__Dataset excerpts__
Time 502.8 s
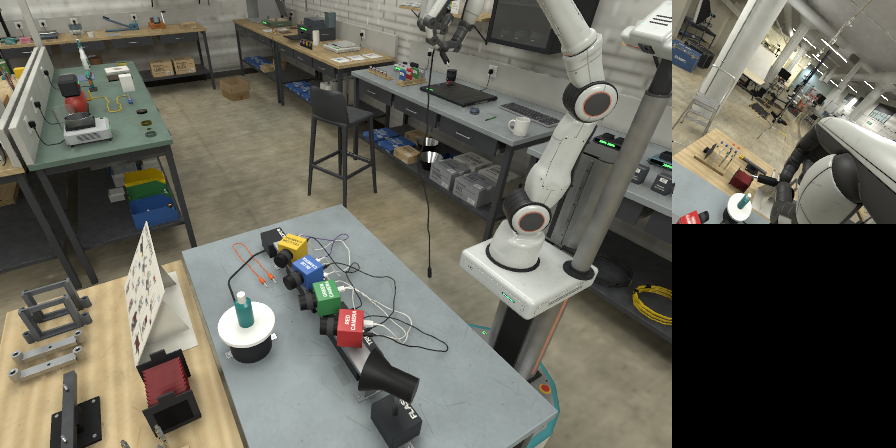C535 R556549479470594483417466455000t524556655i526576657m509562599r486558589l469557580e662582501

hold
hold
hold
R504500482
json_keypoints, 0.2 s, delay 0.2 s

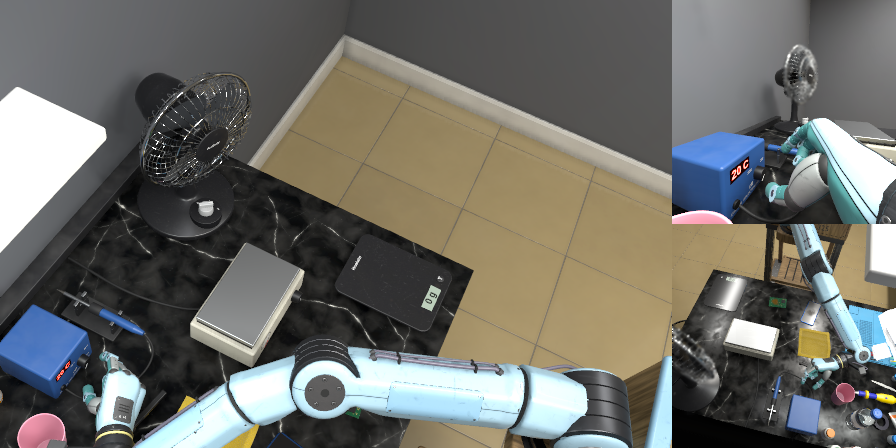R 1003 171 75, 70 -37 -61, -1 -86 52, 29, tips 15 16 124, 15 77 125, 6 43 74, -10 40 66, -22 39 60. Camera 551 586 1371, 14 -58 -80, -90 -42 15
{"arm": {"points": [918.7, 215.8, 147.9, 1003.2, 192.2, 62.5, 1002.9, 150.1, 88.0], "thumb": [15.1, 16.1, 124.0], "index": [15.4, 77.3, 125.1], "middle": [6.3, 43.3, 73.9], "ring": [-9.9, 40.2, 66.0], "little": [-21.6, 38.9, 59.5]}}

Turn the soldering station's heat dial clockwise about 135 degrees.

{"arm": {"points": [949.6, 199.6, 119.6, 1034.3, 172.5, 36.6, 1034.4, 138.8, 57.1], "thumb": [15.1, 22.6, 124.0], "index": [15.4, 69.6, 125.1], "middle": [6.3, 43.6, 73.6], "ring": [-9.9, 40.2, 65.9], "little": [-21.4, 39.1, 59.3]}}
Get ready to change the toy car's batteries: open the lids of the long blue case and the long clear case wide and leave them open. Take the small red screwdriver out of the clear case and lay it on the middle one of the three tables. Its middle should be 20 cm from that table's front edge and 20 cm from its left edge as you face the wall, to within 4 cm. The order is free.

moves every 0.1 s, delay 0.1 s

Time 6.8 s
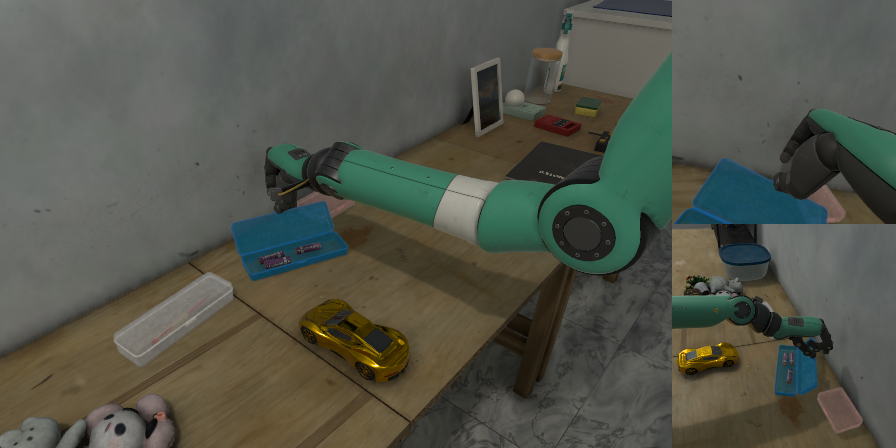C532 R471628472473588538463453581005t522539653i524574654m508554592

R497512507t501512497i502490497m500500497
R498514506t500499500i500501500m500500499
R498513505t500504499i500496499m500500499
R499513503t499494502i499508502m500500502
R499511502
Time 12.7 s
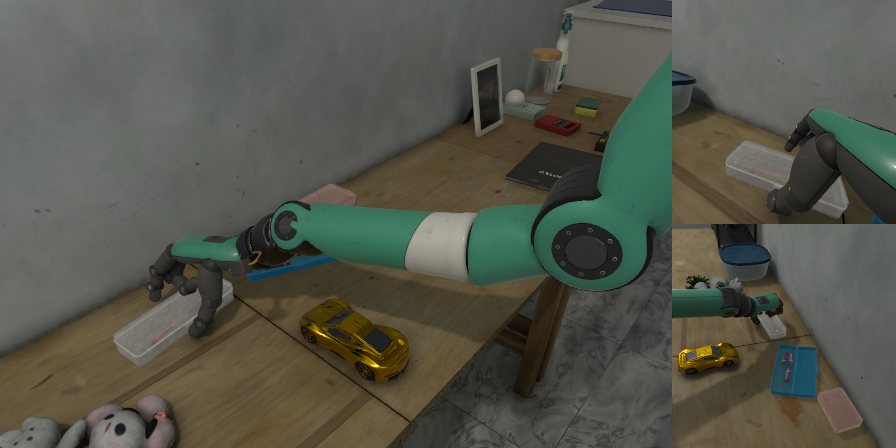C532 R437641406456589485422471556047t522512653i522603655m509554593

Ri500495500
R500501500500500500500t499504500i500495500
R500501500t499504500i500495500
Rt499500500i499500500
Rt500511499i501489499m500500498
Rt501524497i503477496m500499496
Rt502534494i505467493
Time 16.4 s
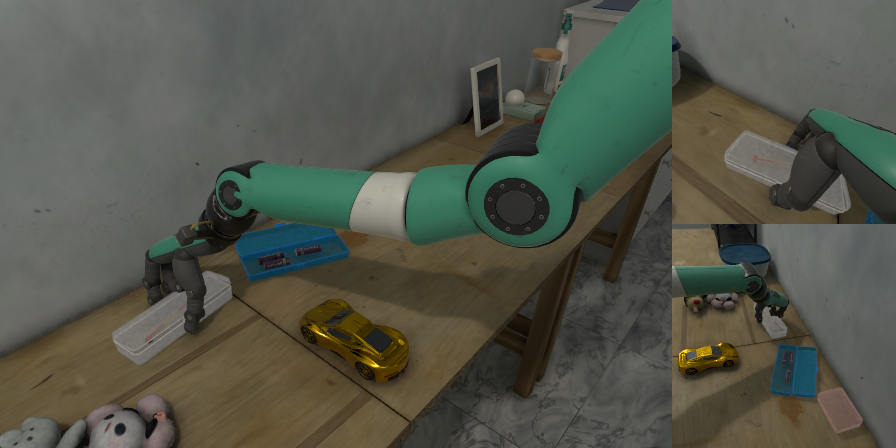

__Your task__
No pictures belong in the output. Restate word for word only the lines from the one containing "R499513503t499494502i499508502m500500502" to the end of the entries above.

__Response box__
R499513503t499494502i499508502m500500502
R499511502
Time 12.7 s
C532 R437641406456589485422471556047t522512653i522603655m509554593

Ri500495500
R500501500500500500500t499504500i500495500
R500501500t499504500i500495500
Rt499500500i499500500
Rt500511499i501489499m500500498
Rt501524497i503477496m500499496
Rt502534494i505467493
Time 16.4 s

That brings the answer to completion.